Die staatliche Förderung für private Pflegezusatzversicherungen zeigt Wirkung: 2017 gibt es rund 3,52 Millionen private Zusatzversicherungen. Innerhalb von fünf Jahren ist deren Zahl damit um 61 Prozent gestiegen. Das geht aus Daten des Verbandes der Privaten Krankenversicherung hervor, die dem RedaktionsNetzwerk Deutschland (RND) vorliegen. 2013 war für private Pflegezusatzversicherungen eine staatliche Förderung von 60 Euro pro Jahr eingeführt worden - dabei handelt sich um den nach dem damaligen Bundesgesundheitsminister Daniel Bahr (FDP) benannten „Pflege-Bahr“.

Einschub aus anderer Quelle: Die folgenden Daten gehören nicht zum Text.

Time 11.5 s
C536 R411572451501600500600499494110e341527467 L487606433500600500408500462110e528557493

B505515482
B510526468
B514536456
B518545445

Ende September 2017 gab es den Angaben zufolge 814 800 geförderte Verträge - 37 600 oder 4,8 Prozent mehr als zu Jahresbeginn. Traditionell sind die Abschlusszahlen im vierten Quartal höher - was für das Gesamtjahr 2017 ein Plus von deutlich mehr als fünf Prozent erwarten lässt. Darüber hinaus wurden Ende September 2 706 300 nicht geförderte Verträge gezählt - 29 600 oder 1,1 Prozent mehr als Anfang 2017.

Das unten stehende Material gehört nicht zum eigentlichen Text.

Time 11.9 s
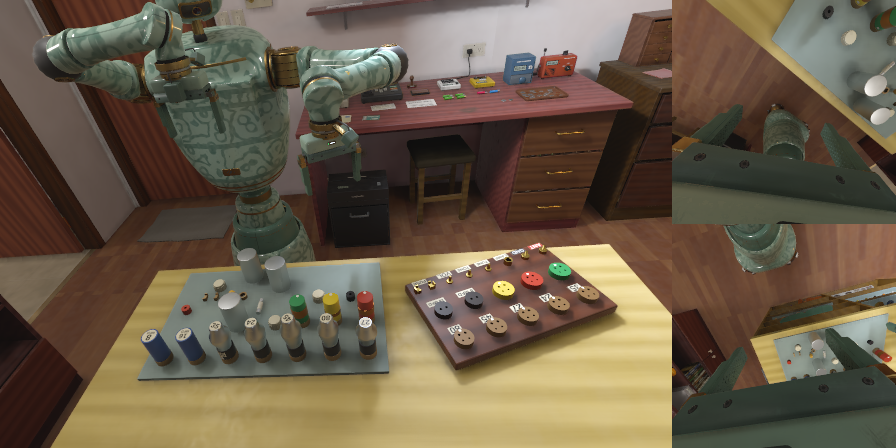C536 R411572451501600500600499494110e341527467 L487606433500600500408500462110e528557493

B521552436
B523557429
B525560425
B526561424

„Das anhaltend starke Wachstum bei den Pflegezusatzversicherungen zeigt: Immer mehr Menschen wissen, dass die gesetzliche Pflegepflichtversicherung nur einen Teil der Kosten für Pflegedienst oder Heim deckt“, sagte PKV-Direktor Volker Leienbach dem RND. „Den Rest – oft weit über 1000 Euro im Monat – müssen die Pflegebedürftigen selbst tragen.“ Wer im Pflegefall seine Kinder nicht belasten oder vom Sozialamt abhängig sein wolle, sollte rechtzeitig privat vorsorgen. „Für kaum ein Risiko kann man finanziell so gut und langfristig vorsorgen wie für die Pflege, weil sie meist erst in hohem Alter eintritt“, so Leienbach weiter.